= Christian Bjelland IV =

Norwegian industrialist and art collector

Christian Bjelland IV (born January 29, 1954) is a Norwegian industrialist and art collector. Born in Stavanger, Norway, Bjelland is the great-grandson of the Norwegian industrial pioneer Christian Bjelland (1858-1927) and current chairman and owner of Chr. Bjelland & Co. AS. He was educated at Sedbergh School, England (1967-1972), Dartmouth College (AB, summa cum laude, Phi Beta Kappa, 1976) and Harvard Business School (MBA, 1978). He worked for The Boston Consulting Group in London from 1978 to 1982. He was vice chairman of Den norske Bank ASA (1991-1996) and chairman of Kvaerner ASA (1996-2001).
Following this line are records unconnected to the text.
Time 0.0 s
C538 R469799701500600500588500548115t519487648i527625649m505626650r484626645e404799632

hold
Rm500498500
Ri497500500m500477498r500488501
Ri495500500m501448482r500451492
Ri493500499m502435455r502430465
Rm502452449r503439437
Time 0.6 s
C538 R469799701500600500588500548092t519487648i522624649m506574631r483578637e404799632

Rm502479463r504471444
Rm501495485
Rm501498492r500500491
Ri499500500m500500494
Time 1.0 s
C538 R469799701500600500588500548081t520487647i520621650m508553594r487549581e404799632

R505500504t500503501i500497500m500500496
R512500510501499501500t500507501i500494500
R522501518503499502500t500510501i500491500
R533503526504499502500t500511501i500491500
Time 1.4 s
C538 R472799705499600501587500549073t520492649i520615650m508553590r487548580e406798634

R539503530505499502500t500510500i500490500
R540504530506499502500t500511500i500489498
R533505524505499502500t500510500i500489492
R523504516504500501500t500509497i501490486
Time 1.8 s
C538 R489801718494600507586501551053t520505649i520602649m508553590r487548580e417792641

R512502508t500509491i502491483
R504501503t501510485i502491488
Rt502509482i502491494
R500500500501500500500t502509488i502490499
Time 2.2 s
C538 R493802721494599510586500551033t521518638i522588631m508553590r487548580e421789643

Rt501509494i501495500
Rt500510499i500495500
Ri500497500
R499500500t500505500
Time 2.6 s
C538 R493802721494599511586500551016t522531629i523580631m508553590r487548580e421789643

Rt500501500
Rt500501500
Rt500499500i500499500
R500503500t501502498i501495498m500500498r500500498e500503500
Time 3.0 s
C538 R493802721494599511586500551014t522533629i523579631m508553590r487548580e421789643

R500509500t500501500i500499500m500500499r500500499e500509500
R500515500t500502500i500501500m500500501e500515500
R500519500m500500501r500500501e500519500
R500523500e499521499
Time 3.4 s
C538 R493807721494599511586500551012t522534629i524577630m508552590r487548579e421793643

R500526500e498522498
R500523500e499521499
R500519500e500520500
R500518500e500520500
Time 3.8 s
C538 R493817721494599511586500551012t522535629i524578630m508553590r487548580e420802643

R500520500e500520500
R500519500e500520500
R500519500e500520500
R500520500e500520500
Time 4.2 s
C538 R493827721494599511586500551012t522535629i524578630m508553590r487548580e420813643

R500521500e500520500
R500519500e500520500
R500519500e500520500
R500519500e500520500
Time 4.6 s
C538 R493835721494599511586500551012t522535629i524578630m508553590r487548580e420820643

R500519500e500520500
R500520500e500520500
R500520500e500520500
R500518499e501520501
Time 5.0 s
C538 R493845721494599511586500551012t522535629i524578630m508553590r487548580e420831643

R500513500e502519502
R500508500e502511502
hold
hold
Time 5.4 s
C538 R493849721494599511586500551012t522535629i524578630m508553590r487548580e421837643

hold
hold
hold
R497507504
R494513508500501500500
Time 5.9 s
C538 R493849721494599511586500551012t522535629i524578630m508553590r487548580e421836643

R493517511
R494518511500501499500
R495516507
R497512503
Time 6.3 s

He was also chairman of The National Museum of Art in Oslo, Norway (2001-2008). Bjelland was selected as a "Global Leader of Tomorrow" at the 1997 World Economic Forum in Davos.

Bjelland has been honorary Consul for Finland in Norway since 1983 and Consul-General since 2000. He has been a board member of the Norwegian freedom of speech foundation Fritt Ord since 2001. He was made Knight 1st class of the Royal Norwegian Order of St. Olav in 2005. Bjelland has also been made Knight 1st class of the Order of the White Rose of Finland and Commander 1st class of the Order of the Lion of Finland.

Bjelland is married to Teresita Alvarez-Bjelland, former Harvard Alumni Association President and Harvard Medal recipient. They have a daughter and a son together.